Crop and Pasture Science Crop and Pasture Science Society
Plant sciences, sustainable farming systems and food quality
RESEARCH ARTICLE

Agriculture in central Tibet: an assessment of climate, farming systems, and strategies to boost production

Nicholas Paltridge A F , Jin Tao B , Murray Unkovich A , Alessandra Bonamano C , Alexandra Gason A , Samantha Grover D , John Wilkins E , Nyima Tashi B and David Coventry A
+ Author Affiliations
- Author Affiliations

A School of Agriculture Food and Wine, Waite Campus, The University of Adelaide, PMB 1, Glen Osmond, SA 5064, Australia.

B Tibet Agricultural Research Institute, Lhasa, Tibet Autonomous Region, China.

C Department of Environmental Agronomy and Crop Production, University of Padova, Italy.

D School of Environmental and Life Sciences, Charles Darwin University, Darwin, NT 0909, Australia.

E NSW Department of Primary Industries, Wagga Wagga Agriculture Institute, Private Bag, Wagga Wagga, NSW 2650, Australia.

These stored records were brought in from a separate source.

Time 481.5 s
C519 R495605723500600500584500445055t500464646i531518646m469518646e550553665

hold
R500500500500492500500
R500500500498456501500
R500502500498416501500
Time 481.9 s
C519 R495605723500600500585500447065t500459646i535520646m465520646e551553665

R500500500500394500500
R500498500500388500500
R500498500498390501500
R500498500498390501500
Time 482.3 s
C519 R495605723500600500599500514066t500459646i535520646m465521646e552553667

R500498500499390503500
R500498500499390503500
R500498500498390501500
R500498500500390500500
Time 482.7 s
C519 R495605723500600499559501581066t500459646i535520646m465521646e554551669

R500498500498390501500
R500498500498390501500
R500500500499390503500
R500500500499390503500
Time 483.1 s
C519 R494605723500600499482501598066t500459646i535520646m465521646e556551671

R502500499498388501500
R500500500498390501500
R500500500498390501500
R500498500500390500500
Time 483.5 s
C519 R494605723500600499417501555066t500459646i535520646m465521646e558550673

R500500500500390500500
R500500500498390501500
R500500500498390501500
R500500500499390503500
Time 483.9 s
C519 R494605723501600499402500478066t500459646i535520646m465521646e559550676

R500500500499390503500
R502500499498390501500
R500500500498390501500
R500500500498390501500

F Corresponding author. Email: nicholas.paltridge@adelaide.edu.au

Crop and Pasture Science 60(7) 627-639 https://doi.org/10.1071/CP08372
Submitted: 22 October 2008  Accepted: 23 April 2009   Published: 14 July 2009

Abstract

In the south of the Tibet Autonomous Region of China there is a network of valleys where intensive agriculture is practiced. Although considered highly productive by Tibetans, farm incomes in the region are low, leading to a range of government initiatives to boost grain and fodder production. However, there is limited information available on current farming practices, yields, and likely yield constraints. The present paper uses available data and farmer interviews to describe the agro-climate and current systems of crop and livestock production, and considers possible strategies to boost production. Although winters in Tibet are cold and dry, summer and autumn provide ideal conditions for crop growth. Cropping systems are characterised by heavy tillage, frequent irrigation, high seeding rates and fertiliser applications, some use of herbicides, and little stubble retention or mechanisation. Spring barley and winter wheat are the predominant crops, followed by rapeseed, winter barley, and minor fodder and vegetable crops. Average yields for the main grain crops are around 4.0 t/ha for spring barley and 4.5 t/ha for winter wheat, significantly lower than should be possible in the environment. Farmers typically keep five or six cattle tethered near the household. Cattle are fed diets based on crop residues but are generally malnourished and rarely produce beyond the needs of the family. It is suggested that research and extension in the areas of crop nutrition, weed control, irrigation, seeding technology, and crop varieties should enable significant increases in grain yield. Increases in cattle production will require increases in the supply of good quality fodder. Cereal/fodder intercrops or double crops sown using no-till seed drills might enable the production of useful amounts of fodder in many areas without jeopardising food grain supply, and allow more crop residues to be retained in fields for improved soil health.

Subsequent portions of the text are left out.